In Hollis v. Vabu, the fact that the couriers were presented to the public, and to those using the courier service, as emanations of Vabu (the couriers were wearing uniforms bearing Vabu's logo) was an important factor supporting the majority's decision that the bicycle couriers were employees.
Paragraph 50 of TR 2005/16 explains that an employee, unlike an independent contractor, is often reimbursed (or receives an allowance) for expenses incurred in the course of employment, including for the use of their own assets such as a car.
However, despite the above, paragraph 49 of TR 2005/16 notes that a particular fact by itself will not lead to the conclusion that an individual is engaged as an employee. The weight or emphasis given to each indicator depends on the particular circumstances, and the context and nature of the contractual work. All the other facts must be considered to determine the nature of the contractual relationship.
The sales representatives are required to wear the Company's corporate uniform whilst undertaking their work.
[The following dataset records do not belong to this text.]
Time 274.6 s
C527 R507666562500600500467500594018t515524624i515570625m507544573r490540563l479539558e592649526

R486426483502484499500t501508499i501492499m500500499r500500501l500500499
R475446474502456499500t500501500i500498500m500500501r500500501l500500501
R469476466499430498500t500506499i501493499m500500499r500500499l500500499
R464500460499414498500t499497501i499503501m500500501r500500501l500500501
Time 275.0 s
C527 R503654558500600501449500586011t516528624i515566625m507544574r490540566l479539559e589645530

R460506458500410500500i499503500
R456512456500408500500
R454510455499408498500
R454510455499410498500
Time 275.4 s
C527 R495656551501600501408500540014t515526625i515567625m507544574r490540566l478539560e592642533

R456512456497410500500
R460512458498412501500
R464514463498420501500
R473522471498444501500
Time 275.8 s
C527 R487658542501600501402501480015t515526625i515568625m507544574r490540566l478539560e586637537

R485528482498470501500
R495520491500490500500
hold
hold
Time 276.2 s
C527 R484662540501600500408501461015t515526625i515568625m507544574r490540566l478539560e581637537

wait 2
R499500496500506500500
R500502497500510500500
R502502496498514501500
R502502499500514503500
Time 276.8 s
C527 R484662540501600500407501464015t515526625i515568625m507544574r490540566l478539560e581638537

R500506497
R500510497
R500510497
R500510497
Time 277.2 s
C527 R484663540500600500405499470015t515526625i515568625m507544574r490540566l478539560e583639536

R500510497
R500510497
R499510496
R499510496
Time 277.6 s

This is indicative of the fact that they are presented to the public, and those attending the X shows, as employees of the Company.
The sales representatives are reimbursed for any travel expenses that they incur in attending the shows, and are provided with meals during the day.
The above indicators, although not decisive, lend weight to the argument that the sale representatives are employees of the company.
Australian Business Number
As discussed at paragraph 9 of TR 2005/16, a person who holds an Australian Business Number (ABN) may, depending on the circumstances, still be an employee.
The sales representatives have and ABN and invoice the Company. However, taking into consideration the circumstances of the entire employment arrangement, the sales representatives may nonetheless be considered employees of the Company.
Conclusion
On balance, the working arrangement between the Company and the sales representatives is considered to be an employer/employee relationship.